How are graduate students’ job searches difference from undergraduates’?
We have three staff members who focus exclusively on graduate students and four people who work exclusively with undergraduates. While the graduate population is larger, people are at different points and more spread out. For the graduate population you may see many of the issues you see on the undergraduate side, but they are much more complex because these folks are older, they’ve been doing what it is they thought they wanted to do for a much longer time. And when someone says, “This isn’t going to work out,” or you realize this isn’t where you want to be, you may very well be married and have kids and living on $10,000 a year. It’s just a very different kind of issue.

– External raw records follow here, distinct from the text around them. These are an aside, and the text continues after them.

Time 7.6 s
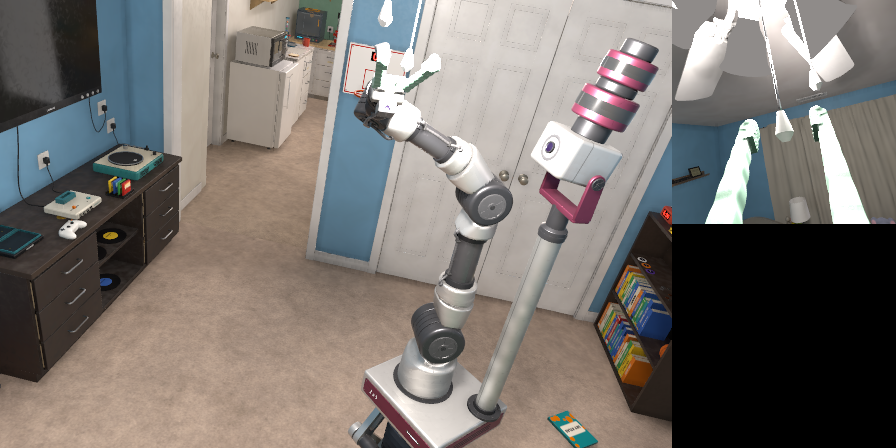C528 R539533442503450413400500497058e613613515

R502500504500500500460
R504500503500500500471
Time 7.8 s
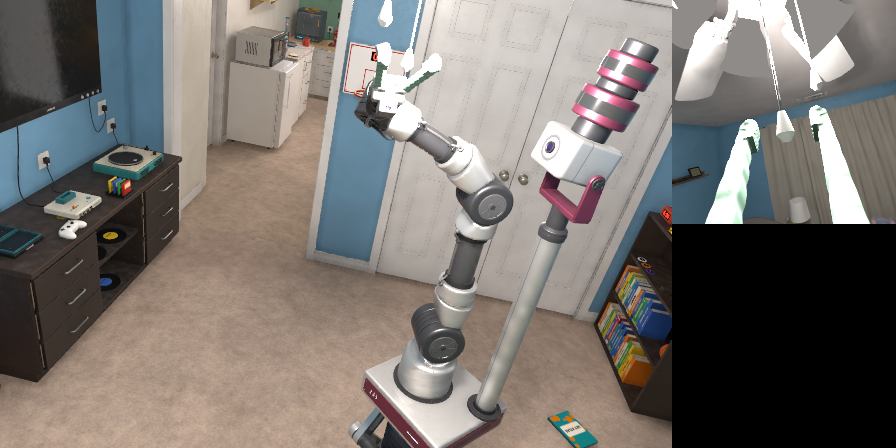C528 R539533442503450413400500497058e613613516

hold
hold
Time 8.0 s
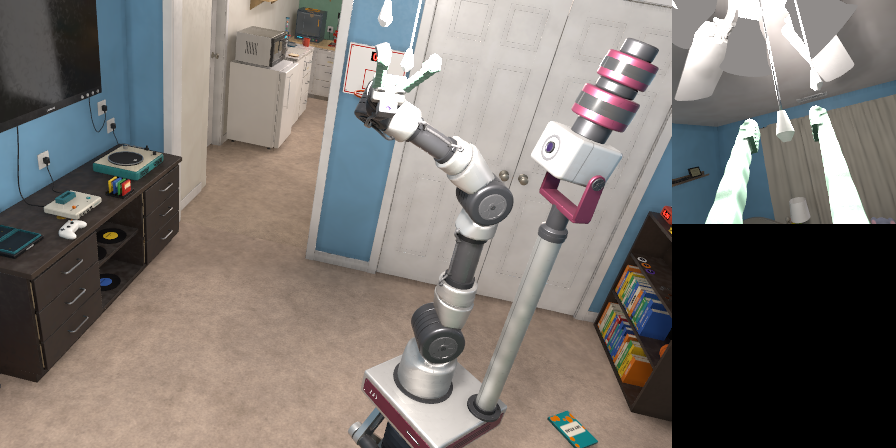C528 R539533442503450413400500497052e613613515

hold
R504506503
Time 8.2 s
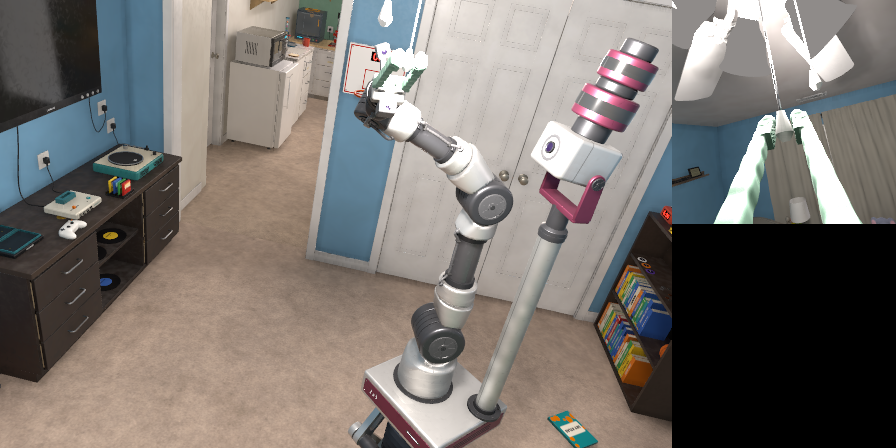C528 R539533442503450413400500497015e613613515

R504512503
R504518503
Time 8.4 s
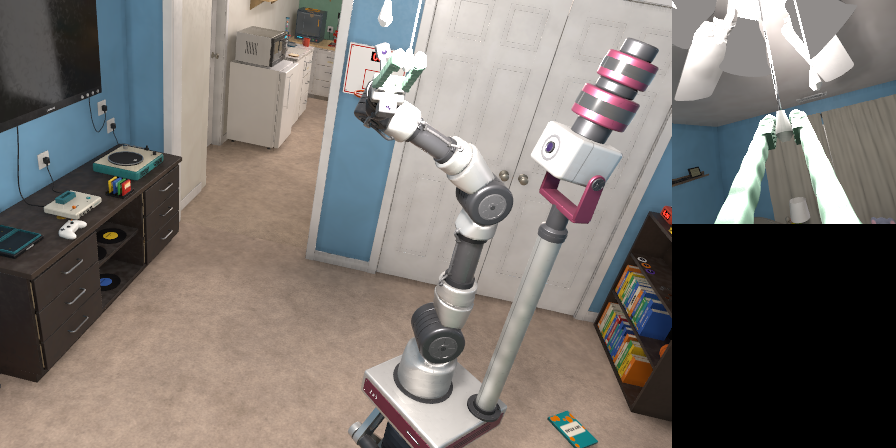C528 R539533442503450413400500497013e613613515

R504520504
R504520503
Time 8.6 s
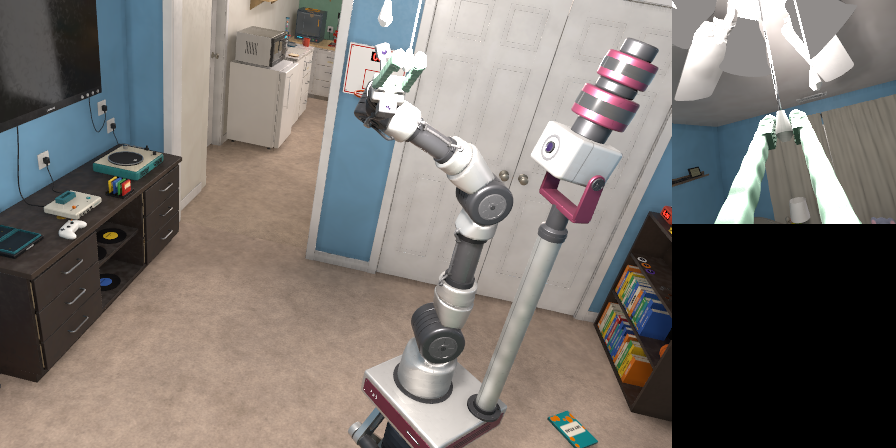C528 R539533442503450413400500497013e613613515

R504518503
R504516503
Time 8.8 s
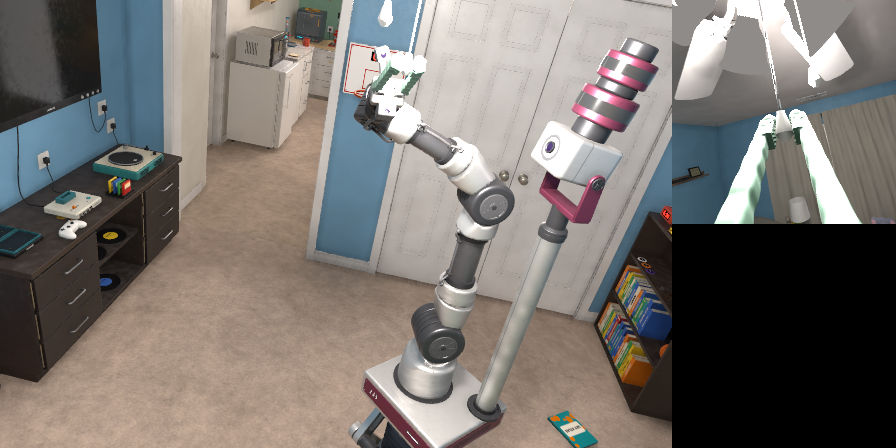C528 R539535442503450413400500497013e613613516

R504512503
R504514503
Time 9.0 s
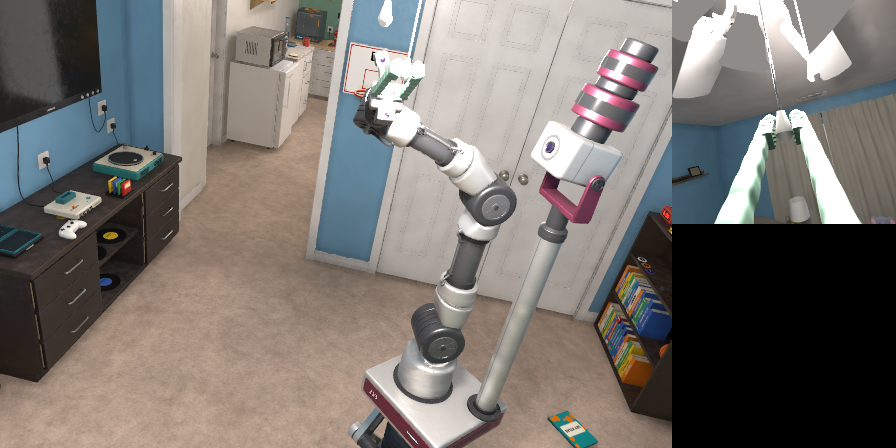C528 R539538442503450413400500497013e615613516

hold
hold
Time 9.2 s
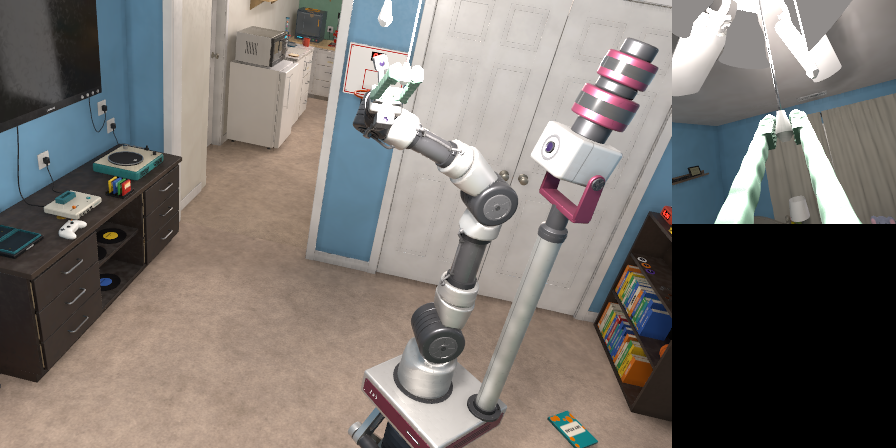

But in terms of supporting them, one group tends to go on to academic jobs, to the faculty, and then the other side is much like the College: “I don’t know what I want to do.” What does one do with a Ph.D. in the humanities or the Divinity School? So we see a lot of that.

After getting CAPS help, what should a student leave with or have accomplished?
It depends on what you came in with. I think the one thing everybody should leave with is knowing there’s no easy route to this, unfortunately. We don’t keep a list of employers in our desk and if you impress us enough pull out the job and say, “This is for you, sign on the bottom line.” So you leave probably realizing that there’s more work involved than getting a student job on campus.

And we hope you leave feeling like your résumé’s a little better, having a better idea of how to talk about yourself in a way that anybody’s interested in, as opposed to how you talk about yourself at a bar.

How does your own past experience help you in this job?
Because I’ve been on the other side of the table—I’ve done hiring, I’ve been a hiring manager—I have some appreciation for what the recruiters are going through and for how little time you really have to make an impression. I also have an understanding of the field these students are competing against. There are other people out there besides U of C grads. Students are competing against other very capable and talented people, and they need to figure out how to get over that hurdle.

What is the most underrated tool students have?
The Alumni Careers Network is an important part of what we do. For the money they pay, in addition to critical-thinking and other academic skills, the one tangible thing that people walk away with—I really believe this—is the network of those past and presently associated with the University. We don’t do this connecting as well as our peer institutions. For a whole variety of reasons we don’t, and it’s a loss of an opportunity for the current students but also for the alumni, in terms of being able to build that network for new contacts or new business or fund raising or whatever it is that you need.